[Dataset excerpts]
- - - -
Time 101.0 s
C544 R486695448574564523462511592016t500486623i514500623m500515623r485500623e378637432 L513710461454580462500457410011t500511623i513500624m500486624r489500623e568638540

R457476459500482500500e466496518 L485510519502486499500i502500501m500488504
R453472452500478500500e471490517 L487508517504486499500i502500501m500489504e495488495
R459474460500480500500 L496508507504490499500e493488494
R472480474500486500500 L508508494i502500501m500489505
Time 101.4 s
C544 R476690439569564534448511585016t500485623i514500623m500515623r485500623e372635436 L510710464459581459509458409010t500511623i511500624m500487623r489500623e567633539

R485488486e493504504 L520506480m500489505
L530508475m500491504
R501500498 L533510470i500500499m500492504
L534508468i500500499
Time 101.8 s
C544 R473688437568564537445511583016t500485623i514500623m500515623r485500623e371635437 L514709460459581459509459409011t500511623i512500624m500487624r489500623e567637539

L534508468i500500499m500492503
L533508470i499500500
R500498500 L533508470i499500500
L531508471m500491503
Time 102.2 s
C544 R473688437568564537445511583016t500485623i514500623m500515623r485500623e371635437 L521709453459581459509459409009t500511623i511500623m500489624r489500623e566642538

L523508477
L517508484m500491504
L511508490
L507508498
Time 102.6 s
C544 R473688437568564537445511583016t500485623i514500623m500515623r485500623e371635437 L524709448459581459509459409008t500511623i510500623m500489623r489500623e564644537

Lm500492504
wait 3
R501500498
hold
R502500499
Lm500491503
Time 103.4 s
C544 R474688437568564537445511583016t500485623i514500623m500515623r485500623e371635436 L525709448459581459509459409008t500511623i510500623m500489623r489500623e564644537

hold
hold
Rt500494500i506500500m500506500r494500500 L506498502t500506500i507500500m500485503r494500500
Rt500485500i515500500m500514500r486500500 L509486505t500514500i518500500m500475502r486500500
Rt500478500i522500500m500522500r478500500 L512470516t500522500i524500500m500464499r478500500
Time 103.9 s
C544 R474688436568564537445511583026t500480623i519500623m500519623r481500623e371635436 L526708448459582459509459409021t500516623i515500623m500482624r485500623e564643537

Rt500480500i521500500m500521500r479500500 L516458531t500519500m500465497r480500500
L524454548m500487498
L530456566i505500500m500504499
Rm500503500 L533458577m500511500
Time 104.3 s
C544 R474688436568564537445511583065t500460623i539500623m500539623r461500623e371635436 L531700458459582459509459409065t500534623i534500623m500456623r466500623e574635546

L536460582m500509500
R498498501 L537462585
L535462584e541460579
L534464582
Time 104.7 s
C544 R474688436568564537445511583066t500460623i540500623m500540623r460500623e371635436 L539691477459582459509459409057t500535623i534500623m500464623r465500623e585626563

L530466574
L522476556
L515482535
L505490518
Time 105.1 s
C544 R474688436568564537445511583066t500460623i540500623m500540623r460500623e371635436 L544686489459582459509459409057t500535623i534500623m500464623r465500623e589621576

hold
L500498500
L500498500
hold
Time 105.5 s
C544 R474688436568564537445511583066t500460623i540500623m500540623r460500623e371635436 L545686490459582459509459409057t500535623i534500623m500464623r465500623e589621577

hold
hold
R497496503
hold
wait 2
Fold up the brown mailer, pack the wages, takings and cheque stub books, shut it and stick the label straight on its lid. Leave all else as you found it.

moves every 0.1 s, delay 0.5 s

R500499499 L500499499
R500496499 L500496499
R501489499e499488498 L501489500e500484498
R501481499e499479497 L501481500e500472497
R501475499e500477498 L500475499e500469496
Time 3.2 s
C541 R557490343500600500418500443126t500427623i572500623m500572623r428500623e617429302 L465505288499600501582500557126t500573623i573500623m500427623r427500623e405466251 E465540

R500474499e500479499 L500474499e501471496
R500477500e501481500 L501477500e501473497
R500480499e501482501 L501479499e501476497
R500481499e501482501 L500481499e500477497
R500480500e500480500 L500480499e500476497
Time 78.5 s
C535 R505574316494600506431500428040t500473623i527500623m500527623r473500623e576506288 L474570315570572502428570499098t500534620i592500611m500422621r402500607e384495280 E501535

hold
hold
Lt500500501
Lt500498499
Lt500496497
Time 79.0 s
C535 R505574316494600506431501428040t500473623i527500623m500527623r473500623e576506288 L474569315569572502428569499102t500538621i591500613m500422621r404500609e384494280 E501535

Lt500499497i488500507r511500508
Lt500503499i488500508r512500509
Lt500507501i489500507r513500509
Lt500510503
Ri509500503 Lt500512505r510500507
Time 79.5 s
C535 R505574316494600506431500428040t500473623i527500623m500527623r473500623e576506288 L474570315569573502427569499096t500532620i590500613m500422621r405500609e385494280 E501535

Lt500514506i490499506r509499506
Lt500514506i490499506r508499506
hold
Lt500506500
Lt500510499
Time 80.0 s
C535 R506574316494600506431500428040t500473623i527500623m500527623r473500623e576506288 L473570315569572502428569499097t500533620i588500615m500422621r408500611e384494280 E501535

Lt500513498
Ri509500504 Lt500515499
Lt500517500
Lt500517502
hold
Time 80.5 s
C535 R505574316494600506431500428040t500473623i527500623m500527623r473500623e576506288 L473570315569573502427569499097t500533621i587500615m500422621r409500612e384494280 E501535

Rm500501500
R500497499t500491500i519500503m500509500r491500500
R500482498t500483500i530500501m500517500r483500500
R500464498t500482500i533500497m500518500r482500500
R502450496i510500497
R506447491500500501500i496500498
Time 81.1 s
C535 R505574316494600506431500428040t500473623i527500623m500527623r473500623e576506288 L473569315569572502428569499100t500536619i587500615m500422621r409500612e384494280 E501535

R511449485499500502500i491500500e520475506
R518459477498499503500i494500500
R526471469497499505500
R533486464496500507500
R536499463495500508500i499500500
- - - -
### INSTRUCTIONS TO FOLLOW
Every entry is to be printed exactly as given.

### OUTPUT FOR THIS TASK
Time 101.0 s
C544 R486695448574564523462511592016t500486623i514500623m500515623r485500623e378637432 L513710461454580462500457410011t500511623i513500624m500486624r489500623e568638540

R457476459500482500500e466496518 L485510519502486499500i502500501m500488504
R453472452500478500500e471490517 L487508517504486499500i502500501m500489504e495488495
R459474460500480500500 L496508507504490499500e493488494
R472480474500486500500 L508508494i502500501m500489505
Time 101.4 s
C544 R476690439569564534448511585016t500485623i514500623m500515623r485500623e372635436 L510710464459581459509458409010t500511623i511500624m500487623r489500623e567633539

R485488486e493504504 L520506480m500489505
L530508475m500491504
R501500498 L533510470i500500499m500492504
L534508468i500500499
Time 101.8 s
C544 R473688437568564537445511583016t500485623i514500623m500515623r485500623e371635437 L514709460459581459509459409011t500511623i512500624m500487624r489500623e567637539

L534508468i500500499m500492503
L533508470i499500500
R500498500 L533508470i499500500
L531508471m500491503
Time 102.2 s
C544 R473688437568564537445511583016t500485623i514500623m500515623r485500623e371635437 L521709453459581459509459409009t500511623i511500623m500489624r489500623e566642538

L523508477
L517508484m500491504
L511508490
L507508498
Time 102.6 s
C544 R473688437568564537445511583016t500485623i514500623m500515623r485500623e371635437 L524709448459581459509459409008t500511623i510500623m500489623r489500623e564644537

Lm500492504
wait 3
R501500498
hold
R502500499
Lm500491503
Time 103.4 s
C544 R474688437568564537445511583016t500485623i514500623m500515623r485500623e371635436 L525709448459581459509459409008t500511623i510500623m500489623r489500623e564644537

hold
hold
Rt500494500i506500500m500506500r494500500 L506498502t500506500i507500500m500485503r494500500
Rt500485500i515500500m500514500r486500500 L509486505t500514500i518500500m500475502r486500500
Rt500478500i522500500m500522500r478500500 L512470516t500522500i524500500m500464499r478500500
Time 103.9 s
C544 R474688436568564537445511583026t500480623i519500623m500519623r481500623e371635436 L526708448459582459509459409021t500516623i515500623m500482624r485500623e564643537

Rt500480500i521500500m500521500r479500500 L516458531t500519500m500465497r480500500
L524454548m500487498
L530456566i505500500m500504499
Rm500503500 L533458577m500511500
Time 104.3 s
C544 R474688436568564537445511583065t500460623i539500623m500539623r461500623e371635436 L531700458459582459509459409065t500534623i534500623m500456623r466500623e574635546

L536460582m500509500
R498498501 L537462585
L535462584e541460579
L534464582
Time 104.7 s
C544 R474688436568564537445511583066t500460623i540500623m500540623r460500623e371635436 L539691477459582459509459409057t500535623i534500623m500464623r465500623e585626563

L530466574
L522476556
L515482535
L505490518
Time 105.1 s
C544 R474688436568564537445511583066t500460623i540500623m500540623r460500623e371635436 L544686489459582459509459409057t500535623i534500623m500464623r465500623e589621576

hold
L500498500
L500498500
hold
Time 105.5 s
C544 R474688436568564537445511583066t500460623i540500623m500540623r460500623e371635436 L545686490459582459509459409057t500535623i534500623m500464623r465500623e589621577

hold
hold
R497496503
hold
wait 2
Fold up the brown mailer, pack the wages, takings and cheque stub books, shut it and stick the label straight on its lid. Leave all else as you found it.

moves every 0.1 s, delay 0.5 s

R500499499 L500499499
R500496499 L500496499
R501489499e499488498 L501489500e500484498
R501481499e499479497 L501481500e500472497
R501475499e500477498 L500475499e500469496
Time 3.2 s
C541 R557490343500600500418500443126t500427623i572500623m500572623r428500623e617429302 L465505288499600501582500557126t500573623i573500623m500427623r427500623e405466251 E465540

R500474499e500479499 L500474499e501471496
R500477500e501481500 L501477500e501473497
R500480499e501482501 L501479499e501476497
R500481499e501482501 L500481499e500477497
R500480500e500480500 L500480499e500476497
Time 78.5 s
C535 R505574316494600506431500428040t500473623i527500623m500527623r473500623e576506288 L474570315570572502428570499098t500534620i592500611m500422621r402500607e384495280 E501535

hold
hold
Lt500500501
Lt500498499
Lt500496497
Time 79.0 s
C535 R505574316494600506431501428040t500473623i527500623m500527623r473500623e576506288 L474569315569572502428569499102t500538621i591500613m500422621r404500609e384494280 E501535

Lt500499497i488500507r511500508
Lt500503499i488500508r512500509
Lt500507501i489500507r513500509
Lt500510503
Ri509500503 Lt500512505r510500507
Time 79.5 s
C535 R505574316494600506431500428040t500473623i527500623m500527623r473500623e576506288 L474570315569573502427569499096t500532620i590500613m500422621r405500609e385494280 E501535

Lt500514506i490499506r509499506
Lt500514506i490499506r508499506
hold
Lt500506500
Lt500510499
Time 80.0 s
C535 R506574316494600506431500428040t500473623i527500623m500527623r473500623e576506288 L473570315569572502428569499097t500533620i588500615m500422621r408500611e384494280 E501535

Lt500513498
Ri509500504 Lt500515499
Lt500517500
Lt500517502
hold
Time 80.5 s
C535 R505574316494600506431500428040t500473623i527500623m500527623r473500623e576506288 L473570315569573502427569499097t500533621i587500615m500422621r409500612e384494280 E501535

Rm500501500
R500497499t500491500i519500503m500509500r491500500
R500482498t500483500i530500501m500517500r483500500
R500464498t500482500i533500497m500518500r482500500
R502450496i510500497
R506447491500500501500i496500498
Time 81.1 s
C535 R505574316494600506431500428040t500473623i527500623m500527623r473500623e576506288 L473569315569572502428569499100t500536619i587500615m500422621r409500612e384494280 E501535

R511449485499500502500i491500500e520475506
R518459477498499503500i494500500
R526471469497499505500
R533486464496500507500
R536499463495500508500i499500500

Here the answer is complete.